MariaDB [factgridwikidata]> SELECT DISTINCT ct_tag_id FROM factgridchange_tag WHERE ct_tag_id IN (1);
+-----------+
| ct_tag_id |
+-----------+
|         1 |
+-----------+
1 row in set (2.426 sec)

MariaDB [factgridwikidata]> EXPLAIN SELECT DISTINCT ct_tag_id FROM factgridchange_tag WHERE ct_tag_id IN (1);
+------+-------------+--------------------+------+---------------+--------------+---------+-------+---------+-------------+
| id   | select_type | table              | type | possible_keys | key          | key_len | ref   | rows    | Extra       |
+------+-------------+--------------------+------+---------------+--------------+---------+-------+---------+-------------+
|    1 | SIMPLE      | factgridchange_tag | ref  | ct_tag_id_id  | ct_tag_id_id | 4       | const | 3379541 | Using index |
+------+-------------+--------------------+------+---------------+--------------+---------+-------+---------+-------------+
1 row in set (0.001 sec)

Why is it so slow, even though it should only have to find one row and there’s an index on the ct_tag_id? (2.4 seconds isn’t an eternity, but the query seems to run fairly frequently, so that this is still enough to cause issues for the server – there were even some “unable to connect” errors while the database was overloaded.)
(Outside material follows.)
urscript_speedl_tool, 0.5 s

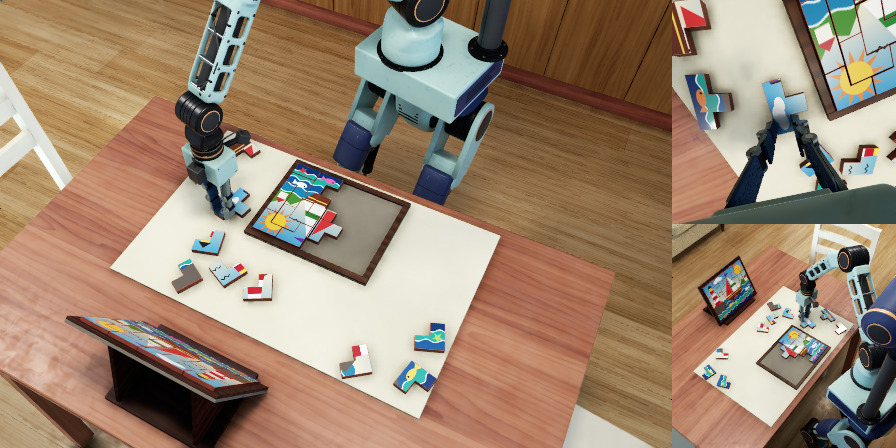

Tentatively tagging mariadb-optimizer-bug, since this seemed to happen since the upgrade from MariaDB 10.3 (specifically 10.3.39-0+deb10u2, if I’m not mistaken) to 10.5 (10.5.23-0+deb11u1) – the MediaWiki code wasn’t changed during this upgrade. (Though I’m also surprised that the result of this DB query, cheap or not, isn’t cached somewhere in OAuth, given how often this hook handler seems to be called.)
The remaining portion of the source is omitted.